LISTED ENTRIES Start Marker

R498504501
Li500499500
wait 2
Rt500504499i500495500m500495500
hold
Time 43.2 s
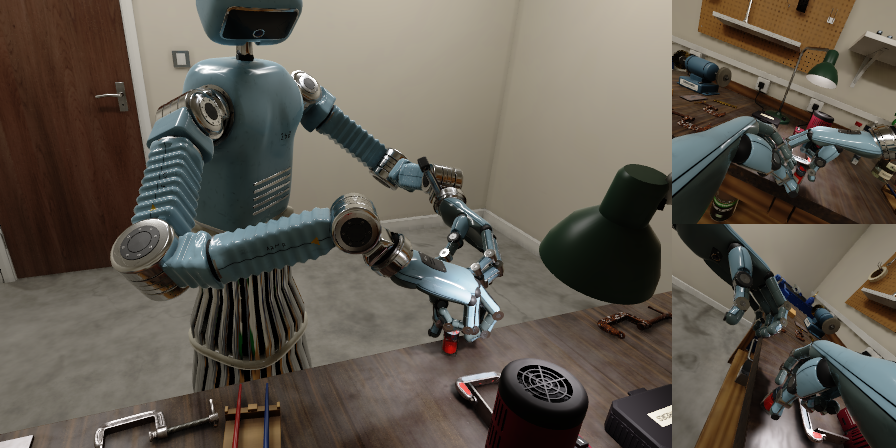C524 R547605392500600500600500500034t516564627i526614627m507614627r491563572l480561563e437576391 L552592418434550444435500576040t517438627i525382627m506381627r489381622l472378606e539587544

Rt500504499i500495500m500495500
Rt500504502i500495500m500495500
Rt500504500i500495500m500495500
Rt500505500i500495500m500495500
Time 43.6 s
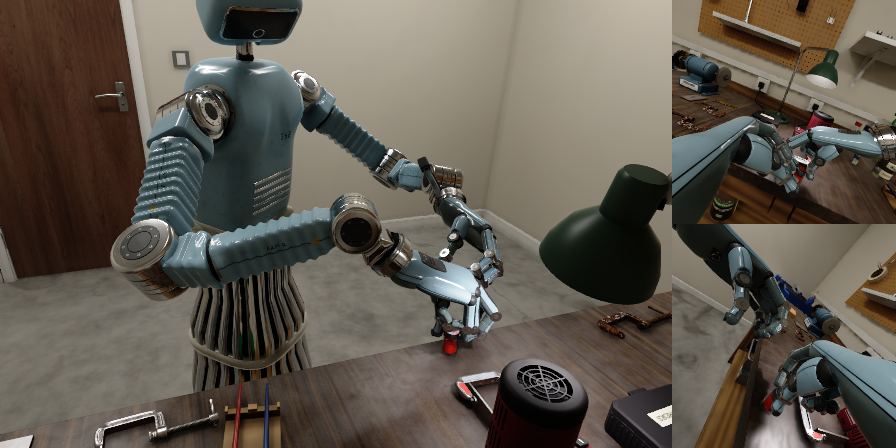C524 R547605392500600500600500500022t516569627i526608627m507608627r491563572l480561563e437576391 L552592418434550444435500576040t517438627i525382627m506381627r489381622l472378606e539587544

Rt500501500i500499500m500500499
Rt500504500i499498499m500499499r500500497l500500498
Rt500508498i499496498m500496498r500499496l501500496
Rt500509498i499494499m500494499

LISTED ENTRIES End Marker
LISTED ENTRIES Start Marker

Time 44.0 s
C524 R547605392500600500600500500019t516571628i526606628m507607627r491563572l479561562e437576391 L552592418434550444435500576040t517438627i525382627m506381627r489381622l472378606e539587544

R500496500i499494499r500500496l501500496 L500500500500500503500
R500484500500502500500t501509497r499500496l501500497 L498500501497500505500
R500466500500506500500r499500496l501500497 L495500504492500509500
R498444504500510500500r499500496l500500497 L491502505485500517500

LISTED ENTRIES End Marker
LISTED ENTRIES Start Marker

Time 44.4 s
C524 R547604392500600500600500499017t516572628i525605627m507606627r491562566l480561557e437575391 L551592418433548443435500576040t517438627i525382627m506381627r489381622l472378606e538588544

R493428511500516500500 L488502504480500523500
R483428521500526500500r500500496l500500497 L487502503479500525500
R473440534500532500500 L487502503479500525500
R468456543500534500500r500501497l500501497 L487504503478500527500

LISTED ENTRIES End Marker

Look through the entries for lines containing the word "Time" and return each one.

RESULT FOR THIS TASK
Time 43.2 s
Time 43.6 s
Time 44.0 s
Time 44.4 s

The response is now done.